The RG, which constituted 11 people (including 4 SARPN staff members), was carefully selected to include, private sector, UNDP and CSO representatives in South Africa.

SOME REFLECTIONS FROM THE GROUP MEMBERS

  1. Case for private sector's role in MDGs: can or should they play a role?

    There is a clear case for private sector involvement to support the goals of MDGs. C. K. Prahalad's book titled " The Fortune and the Bottom of the Pyramid" provides a good basis on the case for private sector involvement in MDGs. However, the interesting angle suggested by Prahalad is that probably the best way of dealing with poverty is to look at business practices and strategies and how these in themselves could really deal with poverty reduction in a much more systematic and non-patronising way.

    Some examples of private sector involvement would fall under the following aspects:

    Philanthropy
    Big business may donate capital to launch projects such as construction of a physical facility, or may also commit regular consignments of consumables such as food, medicines, books, etc.

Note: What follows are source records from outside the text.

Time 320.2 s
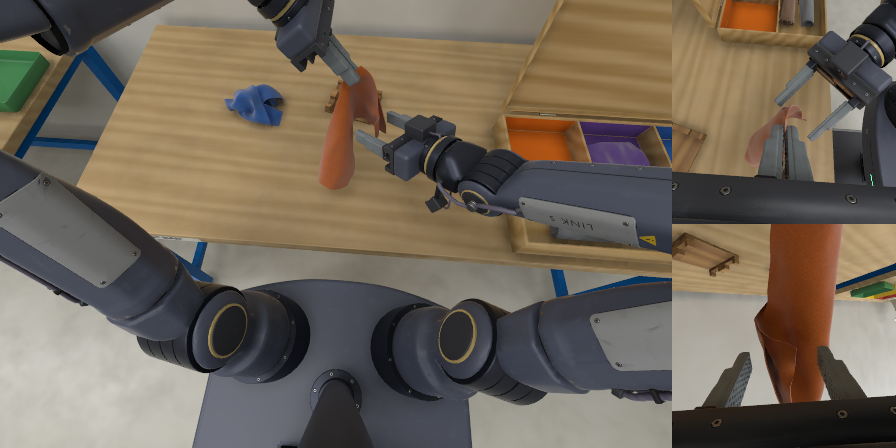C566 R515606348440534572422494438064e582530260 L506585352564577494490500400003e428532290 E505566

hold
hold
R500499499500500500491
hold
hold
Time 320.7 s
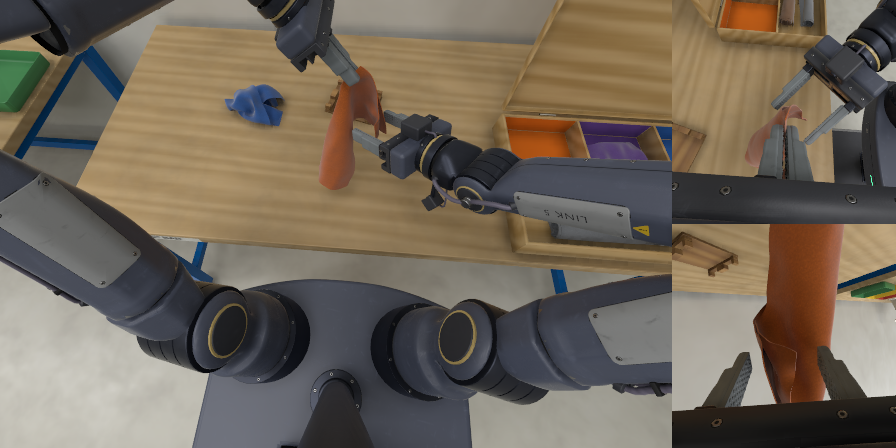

    Public-private partnership
    This denotes more risk sharing. Private sector may enter into formal arrangements where the private partner accelerates investment into urgently needed infrastructure or facilities, with provision for the private partner to recoup a return from government over time. The government compensates the private partner via pay-backs in tranches, cession of revenues related to the provided infrastructure, or delayed transfer of the infrastructure to government after a concession period in favour of the private partner.

    Operation and Maintenance
    Oftentimes government finds sufficient capital through savings, tariff collections, division of national revenue, etc, and manages to construct an asset. However for the maintenance of that asset over time, government often do not possess the specialized skills necessary or else do not make enough budgetary provisions to meet operational and maintenance costs. In this instance private sector providers are well-placed to take over operation and maintenance of assets on behalf of government. In this way they assist government in meeting environmental efficiencies, cost efficiencies, etc.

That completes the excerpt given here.